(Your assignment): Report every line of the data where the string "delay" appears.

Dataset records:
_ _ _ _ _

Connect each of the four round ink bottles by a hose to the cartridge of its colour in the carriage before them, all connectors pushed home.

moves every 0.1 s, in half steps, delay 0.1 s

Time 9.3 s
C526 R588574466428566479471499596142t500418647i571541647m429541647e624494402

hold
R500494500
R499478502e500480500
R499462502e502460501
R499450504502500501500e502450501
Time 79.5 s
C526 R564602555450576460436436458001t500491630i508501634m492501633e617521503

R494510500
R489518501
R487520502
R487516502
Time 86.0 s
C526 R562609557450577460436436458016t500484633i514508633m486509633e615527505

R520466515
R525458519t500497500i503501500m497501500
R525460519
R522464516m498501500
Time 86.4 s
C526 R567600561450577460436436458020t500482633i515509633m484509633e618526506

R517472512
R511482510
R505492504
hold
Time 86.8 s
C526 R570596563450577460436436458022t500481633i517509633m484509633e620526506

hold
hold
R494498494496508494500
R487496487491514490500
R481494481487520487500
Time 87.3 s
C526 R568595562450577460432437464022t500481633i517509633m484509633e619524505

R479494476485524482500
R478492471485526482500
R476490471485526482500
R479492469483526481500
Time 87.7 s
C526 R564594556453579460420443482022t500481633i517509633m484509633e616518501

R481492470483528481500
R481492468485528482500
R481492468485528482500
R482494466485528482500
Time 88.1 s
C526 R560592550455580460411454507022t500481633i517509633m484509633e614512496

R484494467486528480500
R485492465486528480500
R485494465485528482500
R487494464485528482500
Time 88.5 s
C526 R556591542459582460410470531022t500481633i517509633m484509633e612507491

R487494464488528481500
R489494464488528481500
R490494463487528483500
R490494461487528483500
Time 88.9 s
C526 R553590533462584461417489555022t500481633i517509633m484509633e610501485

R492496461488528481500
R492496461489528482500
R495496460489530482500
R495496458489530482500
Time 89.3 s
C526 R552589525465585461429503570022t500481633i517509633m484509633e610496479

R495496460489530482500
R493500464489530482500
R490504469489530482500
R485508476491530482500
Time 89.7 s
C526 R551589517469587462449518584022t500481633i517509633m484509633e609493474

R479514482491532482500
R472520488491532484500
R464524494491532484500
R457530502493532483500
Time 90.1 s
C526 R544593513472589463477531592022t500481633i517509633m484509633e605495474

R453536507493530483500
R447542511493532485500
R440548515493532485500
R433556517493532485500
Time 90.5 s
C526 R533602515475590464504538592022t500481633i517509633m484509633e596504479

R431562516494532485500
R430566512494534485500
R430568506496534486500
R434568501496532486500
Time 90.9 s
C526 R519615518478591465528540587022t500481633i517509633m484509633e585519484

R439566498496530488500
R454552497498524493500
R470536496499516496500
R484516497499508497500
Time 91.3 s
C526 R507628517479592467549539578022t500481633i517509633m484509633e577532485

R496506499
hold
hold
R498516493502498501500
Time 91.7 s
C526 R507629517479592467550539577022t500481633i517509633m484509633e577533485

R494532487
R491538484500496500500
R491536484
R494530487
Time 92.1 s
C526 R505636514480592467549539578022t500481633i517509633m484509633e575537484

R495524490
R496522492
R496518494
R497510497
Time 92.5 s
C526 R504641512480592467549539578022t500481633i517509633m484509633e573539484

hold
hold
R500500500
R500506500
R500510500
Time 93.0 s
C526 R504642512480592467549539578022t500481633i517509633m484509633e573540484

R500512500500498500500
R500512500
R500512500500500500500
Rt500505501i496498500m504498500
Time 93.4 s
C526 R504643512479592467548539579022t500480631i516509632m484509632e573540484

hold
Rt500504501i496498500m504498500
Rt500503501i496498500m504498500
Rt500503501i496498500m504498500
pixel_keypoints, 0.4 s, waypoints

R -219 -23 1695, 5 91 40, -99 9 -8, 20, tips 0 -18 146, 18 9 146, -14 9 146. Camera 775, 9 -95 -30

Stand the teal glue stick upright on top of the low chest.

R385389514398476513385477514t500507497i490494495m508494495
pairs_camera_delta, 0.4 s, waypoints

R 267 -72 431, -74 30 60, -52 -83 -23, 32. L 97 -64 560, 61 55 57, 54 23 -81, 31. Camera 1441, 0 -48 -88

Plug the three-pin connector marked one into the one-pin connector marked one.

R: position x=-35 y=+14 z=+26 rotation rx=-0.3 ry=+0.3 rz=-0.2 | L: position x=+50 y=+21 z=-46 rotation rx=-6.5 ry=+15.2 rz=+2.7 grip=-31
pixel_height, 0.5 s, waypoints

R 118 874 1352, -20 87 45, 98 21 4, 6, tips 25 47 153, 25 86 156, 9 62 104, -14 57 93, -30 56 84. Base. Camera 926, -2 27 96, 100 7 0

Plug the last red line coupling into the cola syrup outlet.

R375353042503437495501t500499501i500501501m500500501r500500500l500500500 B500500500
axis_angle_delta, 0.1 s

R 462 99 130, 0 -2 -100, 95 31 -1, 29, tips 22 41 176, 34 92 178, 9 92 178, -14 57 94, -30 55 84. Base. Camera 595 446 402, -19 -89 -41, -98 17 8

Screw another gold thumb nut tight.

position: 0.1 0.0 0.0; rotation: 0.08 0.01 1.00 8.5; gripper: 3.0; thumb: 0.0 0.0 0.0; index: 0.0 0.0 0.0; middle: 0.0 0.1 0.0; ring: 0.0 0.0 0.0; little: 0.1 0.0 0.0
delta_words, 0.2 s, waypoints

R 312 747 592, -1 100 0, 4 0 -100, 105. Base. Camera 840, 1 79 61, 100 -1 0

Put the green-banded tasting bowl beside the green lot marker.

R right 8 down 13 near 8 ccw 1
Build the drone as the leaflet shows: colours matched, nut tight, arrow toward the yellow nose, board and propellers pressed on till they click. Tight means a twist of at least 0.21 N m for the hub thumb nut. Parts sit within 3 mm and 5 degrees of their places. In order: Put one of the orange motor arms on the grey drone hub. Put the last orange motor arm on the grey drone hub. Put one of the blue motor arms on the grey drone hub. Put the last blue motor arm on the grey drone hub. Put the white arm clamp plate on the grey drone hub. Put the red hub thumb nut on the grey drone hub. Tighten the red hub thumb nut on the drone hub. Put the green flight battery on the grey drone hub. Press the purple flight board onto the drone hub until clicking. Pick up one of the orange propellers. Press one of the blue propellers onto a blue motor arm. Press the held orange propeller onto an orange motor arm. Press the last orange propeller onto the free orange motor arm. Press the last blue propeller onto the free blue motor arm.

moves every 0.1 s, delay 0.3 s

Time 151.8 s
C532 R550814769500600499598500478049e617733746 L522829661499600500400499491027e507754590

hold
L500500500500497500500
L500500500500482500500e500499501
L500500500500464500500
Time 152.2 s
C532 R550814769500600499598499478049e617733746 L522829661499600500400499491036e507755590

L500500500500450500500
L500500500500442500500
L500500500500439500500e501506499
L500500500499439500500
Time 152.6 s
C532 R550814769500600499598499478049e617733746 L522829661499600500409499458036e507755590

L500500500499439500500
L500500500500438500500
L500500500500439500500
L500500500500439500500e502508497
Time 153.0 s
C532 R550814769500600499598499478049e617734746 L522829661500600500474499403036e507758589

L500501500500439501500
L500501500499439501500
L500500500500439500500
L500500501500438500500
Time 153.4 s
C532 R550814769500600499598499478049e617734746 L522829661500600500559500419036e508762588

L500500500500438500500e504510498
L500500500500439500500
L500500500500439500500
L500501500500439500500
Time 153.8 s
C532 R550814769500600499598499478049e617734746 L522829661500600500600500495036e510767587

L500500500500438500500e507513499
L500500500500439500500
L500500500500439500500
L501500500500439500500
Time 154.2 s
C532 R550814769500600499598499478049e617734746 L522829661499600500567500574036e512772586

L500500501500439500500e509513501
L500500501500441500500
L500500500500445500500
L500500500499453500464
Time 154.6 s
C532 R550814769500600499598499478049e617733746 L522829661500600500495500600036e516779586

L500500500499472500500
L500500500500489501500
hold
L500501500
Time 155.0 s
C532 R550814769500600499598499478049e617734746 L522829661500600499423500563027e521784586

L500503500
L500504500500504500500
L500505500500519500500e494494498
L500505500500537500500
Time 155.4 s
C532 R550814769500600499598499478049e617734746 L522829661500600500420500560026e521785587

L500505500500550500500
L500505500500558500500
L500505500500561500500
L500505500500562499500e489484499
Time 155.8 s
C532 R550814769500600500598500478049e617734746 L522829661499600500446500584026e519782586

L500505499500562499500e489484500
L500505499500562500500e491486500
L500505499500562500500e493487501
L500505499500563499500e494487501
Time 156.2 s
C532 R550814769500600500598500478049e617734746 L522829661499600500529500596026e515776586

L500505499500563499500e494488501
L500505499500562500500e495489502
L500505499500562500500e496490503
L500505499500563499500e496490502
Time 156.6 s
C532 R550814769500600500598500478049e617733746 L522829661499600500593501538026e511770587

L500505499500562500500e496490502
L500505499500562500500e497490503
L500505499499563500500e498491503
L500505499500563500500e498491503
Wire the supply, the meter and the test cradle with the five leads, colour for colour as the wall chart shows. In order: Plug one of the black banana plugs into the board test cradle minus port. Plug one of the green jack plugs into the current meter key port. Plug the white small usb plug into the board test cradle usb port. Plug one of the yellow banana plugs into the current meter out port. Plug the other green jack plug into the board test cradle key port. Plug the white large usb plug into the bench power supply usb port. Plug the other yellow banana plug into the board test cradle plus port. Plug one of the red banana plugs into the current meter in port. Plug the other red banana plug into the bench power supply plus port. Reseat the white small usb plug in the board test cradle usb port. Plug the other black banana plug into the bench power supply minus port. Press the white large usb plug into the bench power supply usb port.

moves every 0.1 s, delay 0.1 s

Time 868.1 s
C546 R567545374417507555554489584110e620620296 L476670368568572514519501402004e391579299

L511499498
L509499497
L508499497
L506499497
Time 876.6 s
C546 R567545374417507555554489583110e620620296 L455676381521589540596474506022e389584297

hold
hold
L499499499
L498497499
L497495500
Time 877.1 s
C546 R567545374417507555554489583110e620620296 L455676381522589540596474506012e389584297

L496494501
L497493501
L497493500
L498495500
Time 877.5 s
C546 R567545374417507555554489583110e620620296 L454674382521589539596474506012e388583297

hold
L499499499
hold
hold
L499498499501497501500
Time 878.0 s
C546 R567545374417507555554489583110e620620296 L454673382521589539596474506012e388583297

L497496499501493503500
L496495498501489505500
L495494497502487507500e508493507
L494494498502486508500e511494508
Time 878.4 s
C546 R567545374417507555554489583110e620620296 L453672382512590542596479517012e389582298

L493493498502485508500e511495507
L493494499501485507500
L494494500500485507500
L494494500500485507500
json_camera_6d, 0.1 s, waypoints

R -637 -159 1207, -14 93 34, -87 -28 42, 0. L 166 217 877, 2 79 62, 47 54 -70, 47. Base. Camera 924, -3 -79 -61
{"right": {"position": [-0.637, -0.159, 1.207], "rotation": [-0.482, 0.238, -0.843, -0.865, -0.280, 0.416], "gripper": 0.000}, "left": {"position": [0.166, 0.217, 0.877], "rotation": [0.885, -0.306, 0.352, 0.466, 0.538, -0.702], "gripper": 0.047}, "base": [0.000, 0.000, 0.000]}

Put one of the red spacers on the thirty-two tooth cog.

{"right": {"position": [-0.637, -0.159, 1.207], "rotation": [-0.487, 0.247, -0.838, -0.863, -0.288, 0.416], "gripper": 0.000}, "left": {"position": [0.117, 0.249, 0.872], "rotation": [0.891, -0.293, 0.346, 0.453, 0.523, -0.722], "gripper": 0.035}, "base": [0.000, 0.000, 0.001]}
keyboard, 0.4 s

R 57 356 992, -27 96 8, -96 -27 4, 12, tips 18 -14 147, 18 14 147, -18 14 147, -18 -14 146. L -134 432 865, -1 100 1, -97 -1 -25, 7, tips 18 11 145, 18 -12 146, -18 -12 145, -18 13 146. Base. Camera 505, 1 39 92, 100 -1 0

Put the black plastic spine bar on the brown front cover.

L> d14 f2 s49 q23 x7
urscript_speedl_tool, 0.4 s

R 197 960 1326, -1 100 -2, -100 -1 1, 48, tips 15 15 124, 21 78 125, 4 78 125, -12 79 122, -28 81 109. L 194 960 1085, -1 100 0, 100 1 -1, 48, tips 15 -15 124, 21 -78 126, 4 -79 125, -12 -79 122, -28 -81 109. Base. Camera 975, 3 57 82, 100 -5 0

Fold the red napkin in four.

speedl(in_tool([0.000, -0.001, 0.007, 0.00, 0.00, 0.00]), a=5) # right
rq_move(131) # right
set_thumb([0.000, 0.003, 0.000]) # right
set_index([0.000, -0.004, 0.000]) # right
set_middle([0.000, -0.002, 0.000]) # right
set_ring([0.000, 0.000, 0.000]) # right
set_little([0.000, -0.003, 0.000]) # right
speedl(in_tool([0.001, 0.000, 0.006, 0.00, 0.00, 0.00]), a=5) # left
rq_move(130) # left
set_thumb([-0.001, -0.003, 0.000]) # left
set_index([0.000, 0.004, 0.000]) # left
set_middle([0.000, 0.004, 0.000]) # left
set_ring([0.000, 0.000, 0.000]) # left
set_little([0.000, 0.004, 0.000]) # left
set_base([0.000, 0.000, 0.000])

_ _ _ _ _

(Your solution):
moves every 0.1 s, in half steps, delay 0.1 s
moves every 0.1 s, delay 0.3 s
moves every 0.1 s, delay 0.1 s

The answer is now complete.